Anita Celluci, Library Teacher, Westborough High School


All the colors of GID

One of my favorite aspects of GID is the creativity that is built within the process. I see endless possibility in the ways in which Guided Inquiry Design can be intentionally designed for any discipline.  Like an artist’s pallette, there are infinite colors possible. Looking at the process in this way allows me to really think critically about how the process can help students be motivated to learn, engage in the learning process and develop empathy for other learners.

Over the past four years, I have collaborated to design projects in Science, various English classes, Fine Arts and History.  This past school year, I worked with Academic Support classes and their teachers, Molly Lonergan and Anita Breeze, on a project entitled “Understanding Your IEP”.  Students read and reflected on their individual IEPs and were given activities and strategies that would enable them to read and focus on the parts of the legal document to help them within their daily lives.

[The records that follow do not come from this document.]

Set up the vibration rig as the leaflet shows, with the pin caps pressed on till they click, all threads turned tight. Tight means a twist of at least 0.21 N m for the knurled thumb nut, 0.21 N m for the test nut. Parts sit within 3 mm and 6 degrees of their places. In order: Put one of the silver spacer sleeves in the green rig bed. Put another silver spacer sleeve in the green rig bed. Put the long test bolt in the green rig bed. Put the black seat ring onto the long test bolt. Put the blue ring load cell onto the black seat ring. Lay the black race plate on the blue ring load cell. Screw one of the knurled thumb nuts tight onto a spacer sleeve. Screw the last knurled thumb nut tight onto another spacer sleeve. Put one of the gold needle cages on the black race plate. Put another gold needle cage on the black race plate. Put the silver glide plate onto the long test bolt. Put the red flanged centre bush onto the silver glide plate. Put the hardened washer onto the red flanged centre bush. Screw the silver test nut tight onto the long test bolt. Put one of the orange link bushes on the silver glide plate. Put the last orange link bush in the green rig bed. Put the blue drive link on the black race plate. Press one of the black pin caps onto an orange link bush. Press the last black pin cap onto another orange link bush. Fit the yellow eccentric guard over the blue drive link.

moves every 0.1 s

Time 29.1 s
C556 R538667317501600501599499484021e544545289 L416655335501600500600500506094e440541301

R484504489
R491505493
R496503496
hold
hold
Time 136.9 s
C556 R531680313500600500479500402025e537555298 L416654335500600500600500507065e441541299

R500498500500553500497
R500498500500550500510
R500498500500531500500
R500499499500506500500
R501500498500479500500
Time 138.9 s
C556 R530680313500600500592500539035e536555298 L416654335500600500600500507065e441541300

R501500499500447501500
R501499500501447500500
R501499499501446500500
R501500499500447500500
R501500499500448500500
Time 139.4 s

As I met weekly with these students, I was able to reflect on the process, their learning, and the barriers to motivation, personal growth and most importantly trust within the classroom.  It was clear to me that before we could engage in research, we would need to create a safe space and the opportunity for curiosity.  Unfortunately, it is often the case that students on IEP’s arrive in the high school in a very different emotional space than is intended.  Many times, these students have not been asked to share their thoughts about their learning, but are often told all about their learning style, the modifications that will best serve them and often – how to think.

Because of these factors, we began the Guided Inquiry design process with activities and lessons based on the habits and attitudes of mind research of Angela Maiers. The GID phases included activities about self-awareness, interest inventories, transition planning, self-disclosure, and crafting personal statements. These activities were done through online inventories and surveys, reading materials to gain knowledge, and self-reflection in the conference room of the library.

The culmination of the project was a Google slides presentation that students were then able to use within their IEP meetings to successfully advocate for themselves as well as a Disclosure statement that can be used post high school.  Students were given the “space” to experience their feelings within this process – GID allows this through the reflective aspect within each phase as well as the ways that each phase acknowledges the emotional aspect of the process.

Like other GID projects at Westborough High School, Inquiry Tools were embedded throughout the project to assist students in moving through the phases, as well as staying organized within the project.  With this group of students, the Inquiry Community became invaluable to the learning as students gained trust with the adults in the room as well as their peers. The collaborative aspect of this learning process was facilitated through the phases of the process.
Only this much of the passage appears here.